The above sections described how Drupal manages and stores metadata, but the key feature of Islandora 8 is pushing that metadata into a Fedora 4+ repository and a triple-store. Islandora does this by using Drupal's serialization capabilities to provide a JSON-LD serialization that can be ingested by Fedora 4+ repository and triple-stores. In response to write operations, it sends notifications to the repository and triple-store that a node or term is available to ingest.

The JSON-LD module works by taking node or term and its corresponding RDF mapping to create a JSON-LD serialization. The RDF mapping for a content type or vocabulary lists its fields and the RDF predicates that should be used for them.
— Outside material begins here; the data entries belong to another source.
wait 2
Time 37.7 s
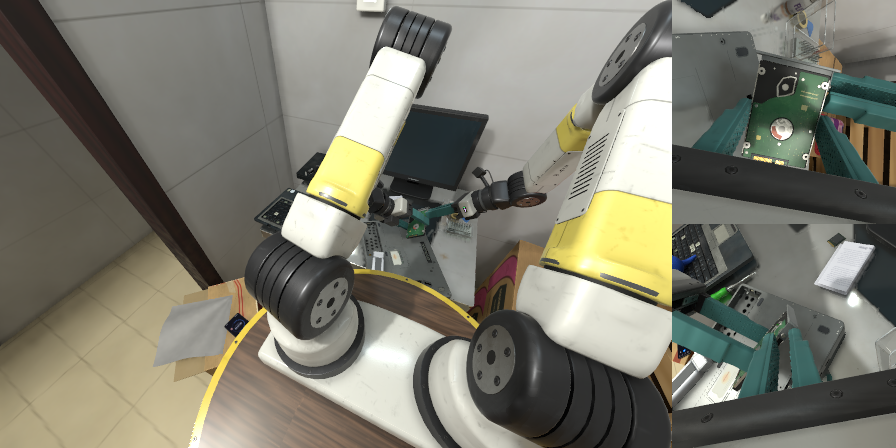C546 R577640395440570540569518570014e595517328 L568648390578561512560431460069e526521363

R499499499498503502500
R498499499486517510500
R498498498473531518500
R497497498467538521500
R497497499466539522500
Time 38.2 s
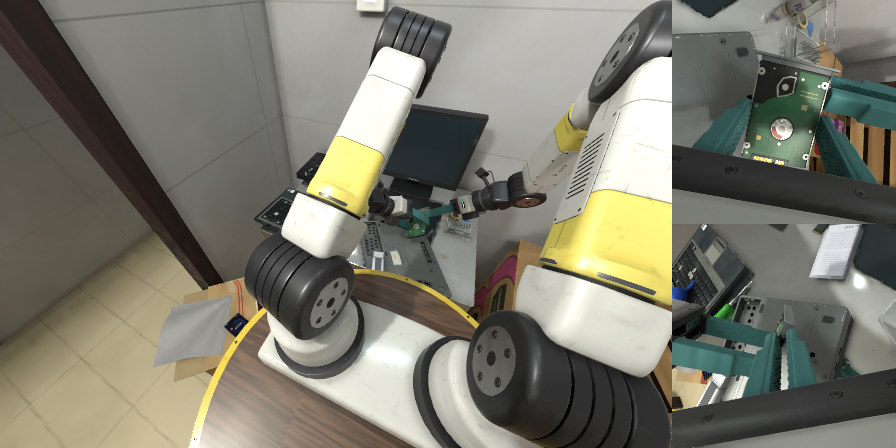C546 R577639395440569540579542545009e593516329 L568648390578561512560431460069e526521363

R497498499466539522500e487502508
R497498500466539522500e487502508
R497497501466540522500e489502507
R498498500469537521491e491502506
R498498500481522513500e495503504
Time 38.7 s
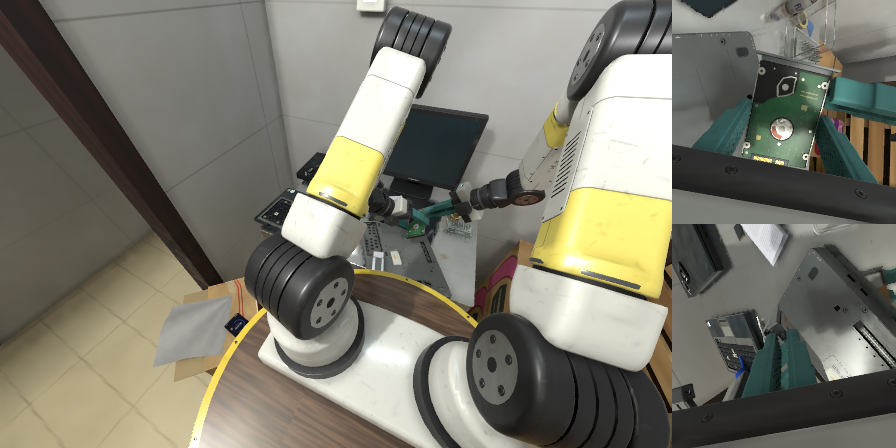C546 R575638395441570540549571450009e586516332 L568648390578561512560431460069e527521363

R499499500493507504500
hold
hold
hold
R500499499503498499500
For example, below is the JSON-LD serialization for an example Repository item node created in a standard claw-playbook based vagrant VM:

{
  "@graph":[
    {
      "@id":"http://localhost:8000/node/1?_format=jsonld",
      "@type":[
        "http://pcdm.org/models#Object"
      ],
      "http://purl.org/dc/terms/title":[
        {
          "@value":"New York, New York. A large lobster brought in by the New England fishing boat [Fulton Fish Market]",
          "@language":"en"
        }
      ],
      "http://schema.org/author":[
        {
          "@id":"http://localhost:8000/user/1?_format=jsonld"
        }
      ],
      "http://schema.org/dateCreated":[
        {
          "@value":"2019-03-14T19:05:24+00:00",
          "@type":"http://www.w3.org/2001/XMLSchema#dateTime"
        }
      ],
      "http://schema.org/dateModified":[
        {
          "@value":"2019-03-14T19:20:51+00:00",
          "@type":"http://www.w3.org/2001/XMLSchema#dateTime"
        }
      ],
      "http://purl.org/dc/terms/date":[
        {
          "@value":"1943-05",
          "@type":"http://www.w3.org/2001/XMLSchema#string"
        },
        {
          "@value":"1943-05",
          "@type":"http://www.w3.org/2001/XMLSchema#gYearMonth"
        }
      ],
      "http://purl.org/dc/terms/extent":[
        {
          "@value":"1 negative",
          "@type":"http://www.w3.org/2001/XMLSchema#string"
        }
      ],
      "http://purl.org/dc/terms/identifier":[
        {
          "@value":"D 630714",
          "@type":"http://www.w3.org/2001/XMLSchema#string"
        }
      ],
      "http://purl.org/dc/terms/type":[
        {
          "@id":"http://localhost:8000/taxonomy/term/11?_format=jsonld"
        }
      ],
      "http://purl.org/dc/terms/rights":[
        {
          "@value":"No known restrictions. For information, see U.S. Farm Security Administration/Office of War Information Black & White Photographs(http://www.loc.gov/rr/print/res/071_fsab.html)",
          "@type":"http://www.w3.org/2001/XMLSchema#string"
        }
      ],
      "http://purl.org/dc/terms/subject":[
        {
          "@id":"http://localhost:8000/taxonomy/term/26?_format=jsonld"
        }
      ],
      "http://schema.org/sameAs":[
        {
          "@value":"http://localhost:8000/node/1?_format=jsonld"
        }
      ]
    },
    {
      "@id":"http://localhost:8000/user/1?_format=jsonld",
      "@type":[
        "http://schema.org/Person"
      ]
    },
    {
      "@id":"http://localhost:8000/taxonomy/term/11?_format=jsonld",
      "@type":[
        "http://schema.org/Thing"
      ]
    },
    {
      "@id":"http://localhost:8000/taxonomy/term/26?_format=jsonld",
      "@type":[
        "http://schema.org/Thing"
      ]
    }
  ]
}

Because the Repository item's title field is mapped to 'dc:title' in the RDF mapping, the node's title value appears like this in the JSON-LD output:

"http://purl.org/dc/terms/title":[
  {
    "@value":"New York, New York. A large lobster brought in by the New England fishing boat [Fulton Fish Market]",
    "@language":"en"
  }
],

Also note that the URI (@id) value is 'http://localhost:8000/node/1?_format=jsonld'. To see how any node or term in a repository will be serialized to JSON-LD add ?_format=jsonld to the node's URI.

When a node or term is updated a Drupal Context condition emits an indexing event to notify the repository and triple-store that it is should be ingested/updated.